Многообразие дефиниций: все больше рисков

We use cookies. Read the Privacy and Cookie Policy

Многообразие дефиниций: все больше рисков

Теоретическим и ценностным содержанием рисков обусловлены новые компоненты: поддающаяся наблюдению плюрализация конфликтов и многообразие определений цивилизационных рисков. Происходит, так сказать, перепроизводство рисков, которые частично ставят под сомнение, частично дополняют друг друга, частично взаимно понижают свой уровень. Каждая заинтересованная точка зрения пытается защитить себя с помощью определений риска и таким образом вытеснить риски, угрожающие ее кошельку. Угрозы почве, растениям, воздуху, воде и животному миру в этой борьбе всех против всех за такое определение риска, которое принесло бы наибольшую выгоду, занимают особое место, так как они ставят на обсуждение вопросы всеобщего блага и выражают интересы тех, кто не может заявить о них сам (быть может, людей образумило бы только введение активного и пассивного избирательного права для травинок и дождевых червей). Для соотнесенности рисков с материальными интересами и ценностями плюрализация очевидна: значимость, неотложность и существование рисков колеблются в зависимости от многообразия интересов и оценок. Куда менее очевидно воздействие плюрализации на содержательную интерпретацию рисков. Причинная связь, возникающая в рисках между актуальными и потенциальными вредными воздействиями и системой промышленного производства, открывает пути для бесконечного множества отдельных интерпретаций.

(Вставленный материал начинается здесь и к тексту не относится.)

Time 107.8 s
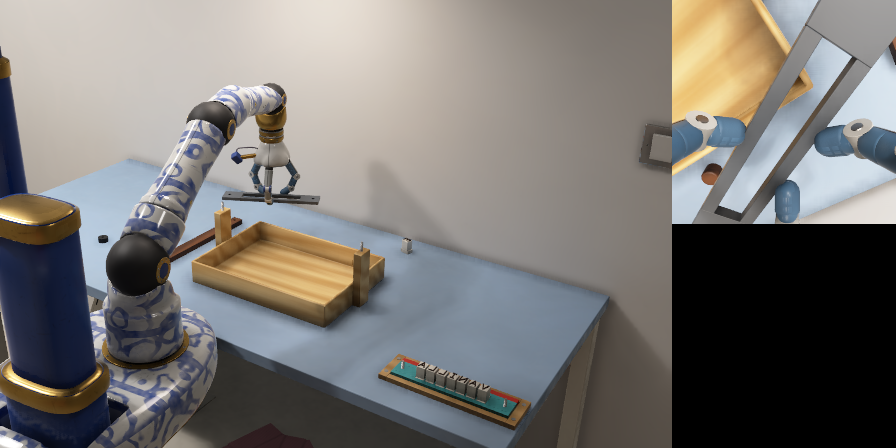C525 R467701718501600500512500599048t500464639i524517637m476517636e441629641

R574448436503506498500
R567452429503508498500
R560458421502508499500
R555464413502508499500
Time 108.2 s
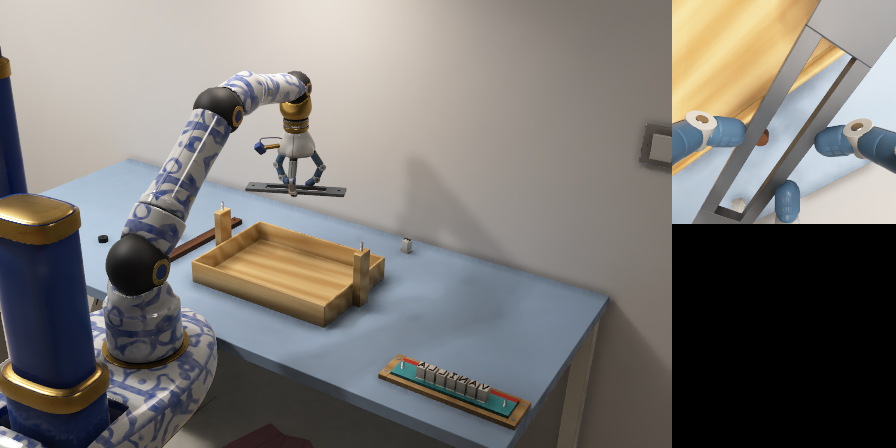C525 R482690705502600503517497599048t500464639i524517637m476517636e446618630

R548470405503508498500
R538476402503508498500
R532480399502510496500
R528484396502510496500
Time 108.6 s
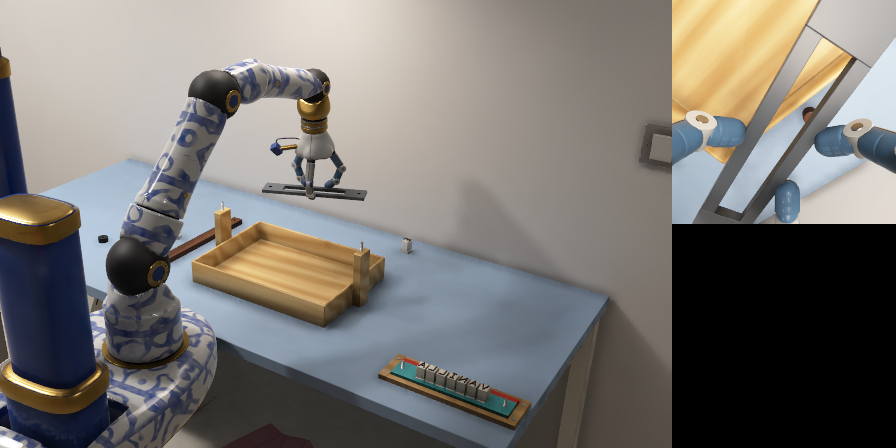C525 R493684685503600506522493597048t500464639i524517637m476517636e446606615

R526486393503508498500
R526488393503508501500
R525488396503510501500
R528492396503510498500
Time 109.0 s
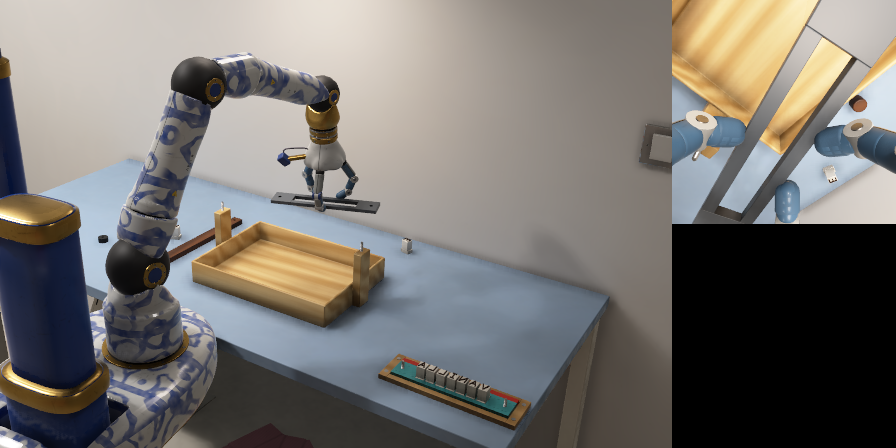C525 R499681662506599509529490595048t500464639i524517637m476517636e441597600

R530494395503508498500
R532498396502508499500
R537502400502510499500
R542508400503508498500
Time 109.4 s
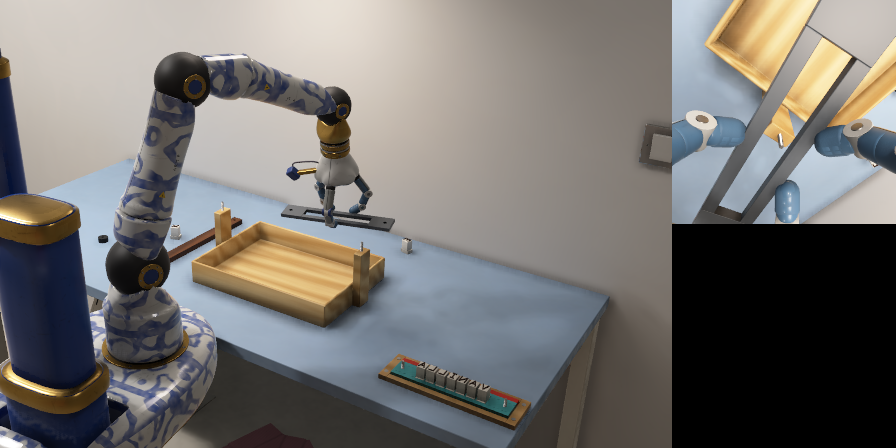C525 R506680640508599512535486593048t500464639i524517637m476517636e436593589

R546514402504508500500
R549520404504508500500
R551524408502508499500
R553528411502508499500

В сущности говоря, по крайней мере в опытном порядке можно поставить во взаимосвязь все со всем — при условии сохранения основной модели: модернизация как причина, ущерб как побочное следствие. Многое не подтвердится. Но и то, что подтвердилось, должно будет отстаивать себя в борьбе с постоянно возникающими сомнениями. Однако существенно то, что даже при необозримом множестве возможностей интерпретации снова и снова будут ставиться во взаимосвязь друг с другом отдельные предпосылки. Возьмем, к примеру, умирание лесов. Пока причиной и виновниками этого считались короеды, белки или соответствующие лесничества, речь шла не о «рисках модернизации», а о халатности работников лесного хозяйства или о прожорливости животных.

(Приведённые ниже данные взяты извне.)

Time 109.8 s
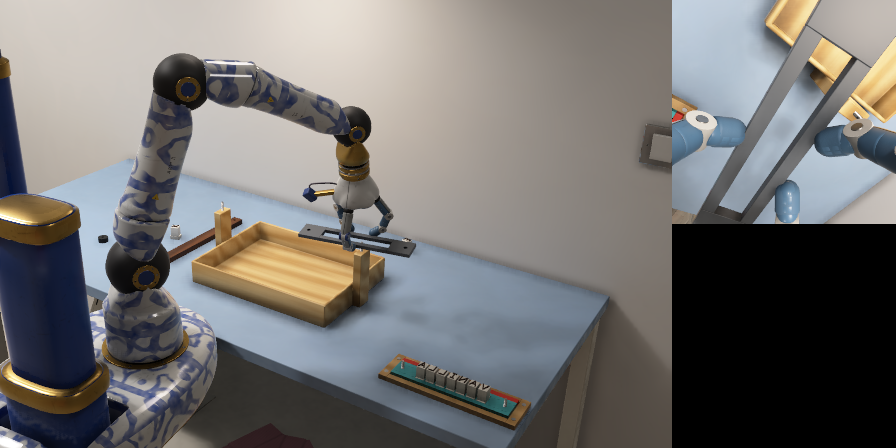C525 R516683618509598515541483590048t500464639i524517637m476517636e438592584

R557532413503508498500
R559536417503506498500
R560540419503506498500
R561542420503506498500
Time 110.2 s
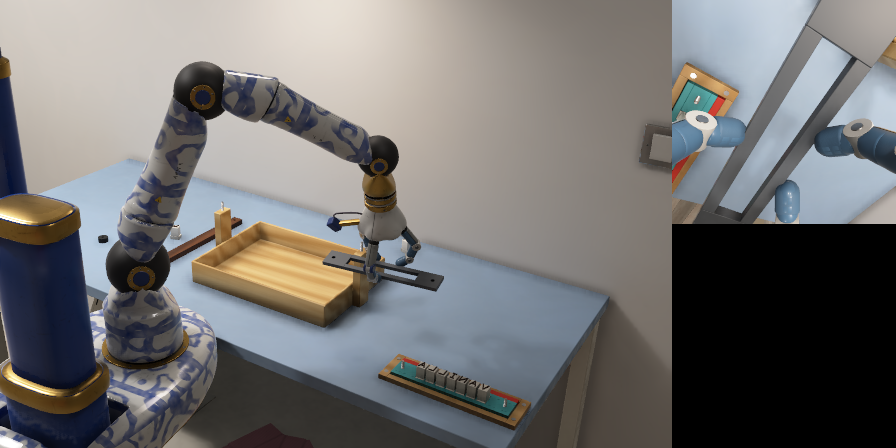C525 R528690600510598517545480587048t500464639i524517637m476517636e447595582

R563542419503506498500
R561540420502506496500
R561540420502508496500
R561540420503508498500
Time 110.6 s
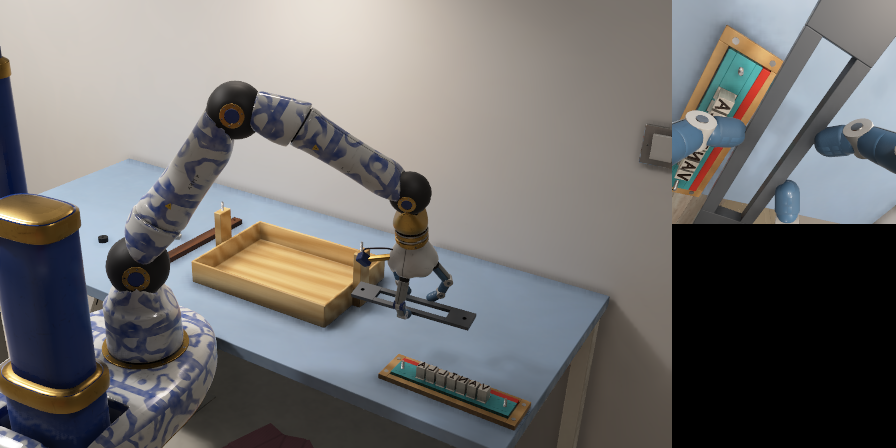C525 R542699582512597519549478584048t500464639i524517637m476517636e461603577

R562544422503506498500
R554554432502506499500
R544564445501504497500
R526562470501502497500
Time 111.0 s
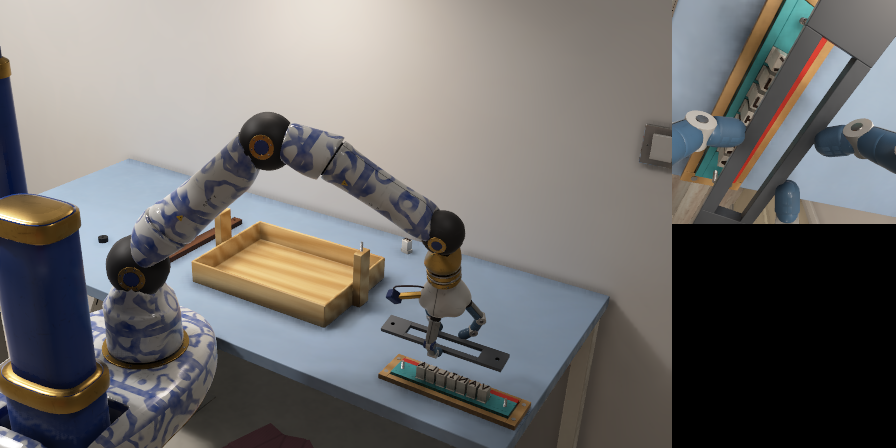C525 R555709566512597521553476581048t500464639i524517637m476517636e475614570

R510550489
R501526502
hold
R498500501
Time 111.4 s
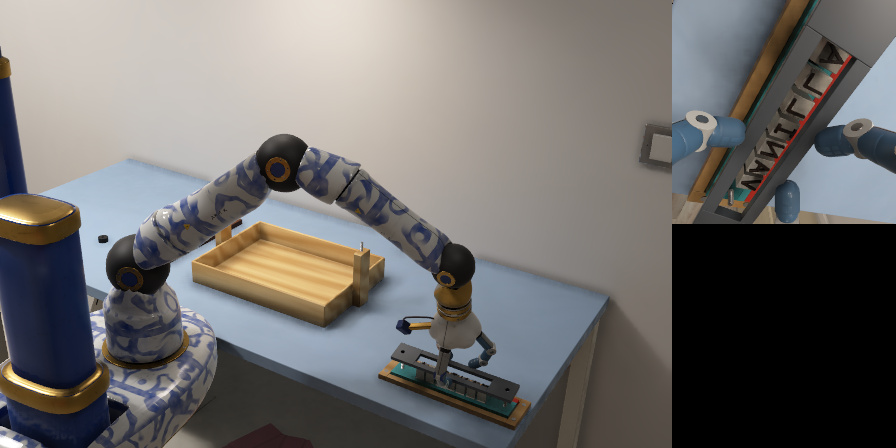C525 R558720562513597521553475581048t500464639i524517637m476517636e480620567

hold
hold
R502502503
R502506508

Совершенно иные причины и виновники обнаруживаются тогда, когда преодолевается эта типично локальная ложная диагностика, и умирание лесов осознается и признается как следствие индустриализации. Только тогда это становится долгосрочной, системно обусловленной проблемой, которую нельзя устранить на местном уровне, которая требует политических решений. Если новая точка зрения получила право на существование, открывается бесконечное множество новых возможностей. Что навязывает нам вместе с опаданием листьев вечную и последнюю осень — серный ангидрид, азот со своими фотоокислителями, углеводородами и прочими сегодня абсолютно неизвестными нам веществами? Сами по себе химические формулы конечно важны. Вслед за ними под обстрел общественной критики подпадают фирмы, отрасли промышленности и науки, научные и профессиональные группы. Ибо всякая социально признанная «причина» оказывается под массивным прессом воздействия, а вместе с этой причиной критикуется и система действий, в которой она возникает. Даже если это общественное давление встречает сопротивление и отражается, падает сбыт, обрушиваются рынки, приходится заново завоевывать и закреплять «доверие» потребителей с помощью широкомасштабных и дорогостоящих рекламных акций. Может ли автомобиль считаться «загрязнителем природы» и «губителем лесов»? Или же необходимо встроить наконец в работающие на угле электростанции высококачественные, созданные на высшем технологическом уровне приспособления по удалению серы и азота? Но разве это поможет, если вредные вещества, убивающие леса, доставляются к нам без всяких транспортных расходов ветрами из фабричных и выхлопных труб соседних с нами стран?

Везде, куда в поисках причин падает луч прожектора, вспыхивает огонь, и наскоро сколоченной и кое-как оснащенной «пожарной команде» приходится гасить его мощной струёй контринтерпретации, чтобы спасти то, что еще можно спасти. Кто вдруг обнаруживает, что пригвожден к позорному столбу экологически опасного производства, тот с помощью мало-помалу институализированной производством «контрнауки» всячески пытается опровергнуть аргументы, поставившие его к позорному столбу, и называет другие причины и других виновников. Картина усложняется. Центральную роль начинает играть доступ к средствам информации. Неуверенность внутри промышленного производства усиливается: никто не знает, кого в следующий раз предадут анафеме экологической морали. Условием делового успеха становятся убедительные или, по крайней мере, приемлемые для общественного мнения аргументы. Манипуляторы общественного мнения, «сколачиватели аргументов» получают свой производственный шанс.